Outra inovação trazida pelo capítulo de dissoluções societárias no CPC é a listagem das possibilidades em que cabe a dissolução parcial, tais quais o falecimento, exclusão ou pedido de retirada ou recesso de um dos sócios.
A dissolução parcial é uma alternativa à dissolução total, na qual a sociedade se extingue em relação a todos os seus sócios, com a liquidação efetiva de bens sociais. Esta última, inclusive, teve uma queda no percentual de pedidos de 46,8% no período de 1997 a 2007 para 40,7% de 2008 a 2011. Isso, na visão de Nunes, autor também de um vasto estudo sobre dissoluções de sociedades, deve-se à vigência do novo Código Civil, que passou a dispor de dispositivos de regulamentação da dissolução parcial que não existiam quando da edição do antigo CPC em 1939.
Conforme o levantamento, realizado com base na análise de 718 acórdãos de processos de dissolução de 1997 a 2011, “apenas” 28,8% das sociedades terminam com dissolução total.

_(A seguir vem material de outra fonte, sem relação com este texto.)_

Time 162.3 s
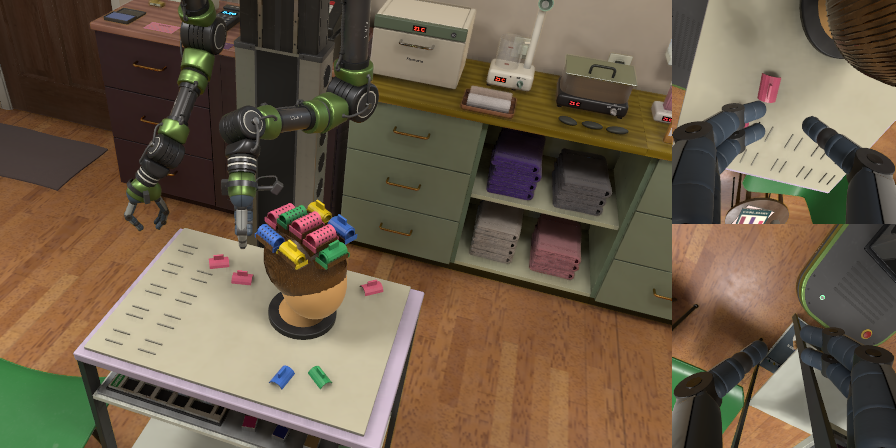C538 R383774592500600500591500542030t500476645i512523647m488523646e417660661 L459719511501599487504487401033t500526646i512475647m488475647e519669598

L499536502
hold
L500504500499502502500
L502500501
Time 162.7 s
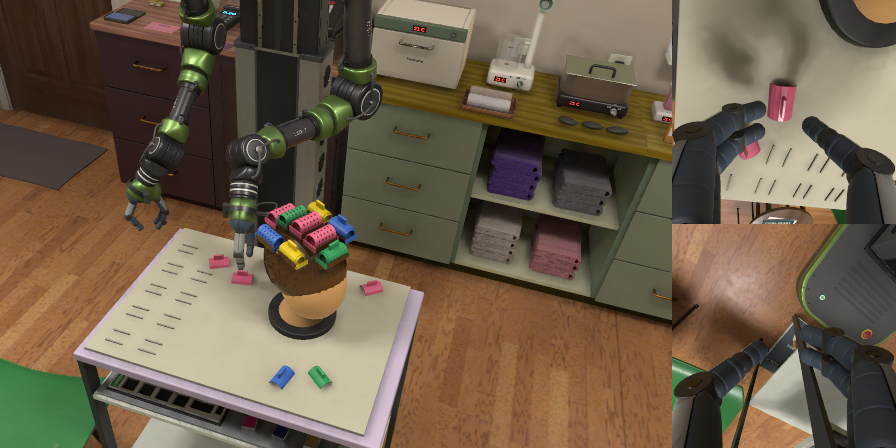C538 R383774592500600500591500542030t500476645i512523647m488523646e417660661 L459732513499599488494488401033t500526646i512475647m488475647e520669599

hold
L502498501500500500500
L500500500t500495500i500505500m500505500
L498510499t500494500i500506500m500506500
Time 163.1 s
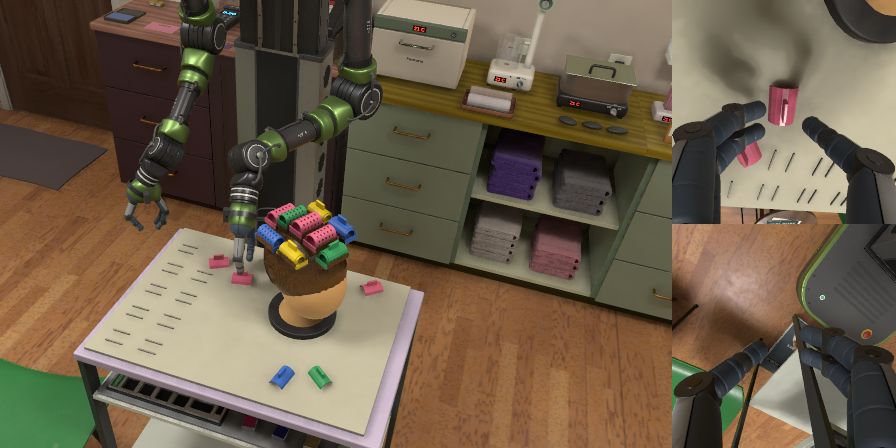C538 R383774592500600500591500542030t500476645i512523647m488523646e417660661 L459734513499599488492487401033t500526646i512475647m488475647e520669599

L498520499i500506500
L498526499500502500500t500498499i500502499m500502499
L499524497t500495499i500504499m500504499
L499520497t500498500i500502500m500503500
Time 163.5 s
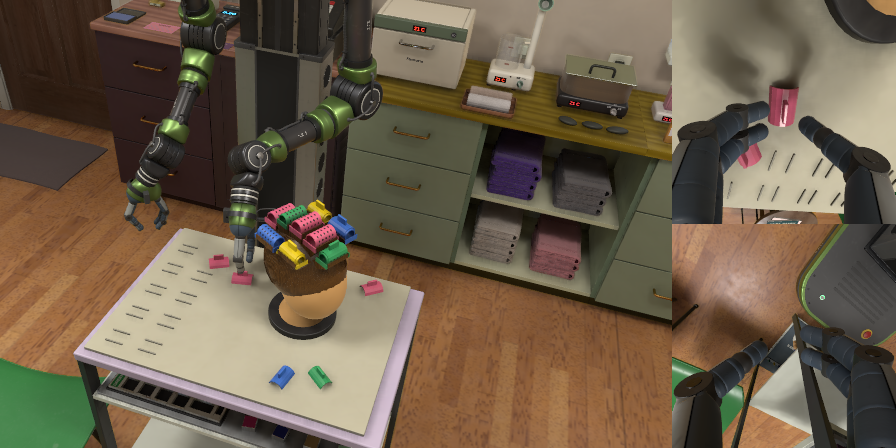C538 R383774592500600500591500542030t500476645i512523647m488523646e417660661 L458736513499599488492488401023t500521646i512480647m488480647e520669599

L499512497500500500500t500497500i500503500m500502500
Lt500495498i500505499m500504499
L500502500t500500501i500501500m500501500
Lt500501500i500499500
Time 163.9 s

Coelho destaca ainda a importancia da obrigação de se fazer o depósito em juízo da parte incontroversa. “Isso é uma inovação importante. Quando existe um conflito entre os sócios, em que um foi expulso ou quer sair da sociedade, a divergência raramente tem a ver com a participação na sociedade. A divergência está no montante que será pago. Por exemplo, os sócios que ficam na empresa dirão que o parceiro tem direito a 70% [de um valor] e ele dirá que quer 100%. Existe um acordo que são os 70%, a divergência está só nos outros 30“, explica. Ou seja, os 70% no exemplo do professor, que não são objeto de disputa, são depositados para garantir o pagamento da parte do sócio litigante.
Recessão
Com a crise econômica, o escritório Scheer Advogados Associados viu um aumento na demanda por dissoluções de sociedades, conta Mauro Scheer Luís, que é especialista em Direito Societário.
Segundo ele, os problemas financeiros causados pela fraqueza da atividade econômica atinge em cheio o relacionamento entre os sócios das empresas. “Os problemas entre os sócios costumam ficar um pouco mais salientes nesses períodos. Um parceiro, por exemplo, consegue aportar dinheiro na empresa, enquanto os outros não conseguem dar conta do capital necessário. Isso gera sérios desentendimentos“, observa o advogado.
Marcelo Nunes acrescenta que há mesmo estudos que mostram claramente uma correlação entre disputas societárias e crise econômica.
Por outro lado, para Mauro Scheer até uma briga dessas chegar ao ponto de dissolução societária é preciso que todas as tentativas de conciliação, inclusive na Justiça, com intermediação dos advogados das partes, já tenham sido esgotadas.
No entanto, Coelho pondera que na maioria das vezes a crise econômica é só mais um ingrediente nas dissoluções de sociedades. “Eventualmente, se houver um caso de deterioração da sociedade, a situação financeira da companhia gera um estresse que aumenta desentendimento entre os sócios, mas isso não é uma relação tão direta assim.”
De acordo com Scheer, as disputas na Justiça são mais comuns em companhias familiares. “Muitas empresas familiares, principalmente as constituídas por marido e esposa, têm situações nas quais fica impossível a conciliação. Em sociedades formadas por investidores os conflitos são muito mais fáceis de resolver. Fora que normalmente eles vão para a arbitragem e não para o Judiciário nesses casos“, destaca.
O professor Fábio Ulhoa Coelho relata que desentendimentos de dentro de casa muito comumente acabam tornando-se razão para problemas também nas empresas. “A dinâmica da família acaba gerando um tipo de crise política por conta do maior grau de irracionalidade.”
Já as sociedades formadas por investidores muitas vezes terminam por rusgas de origem pecuniária, analisa Coelho. “O [acionista ou sócio] minoritário cria problemas para [conseguir] vender a parte dele por um valor maior“, diz Coelho.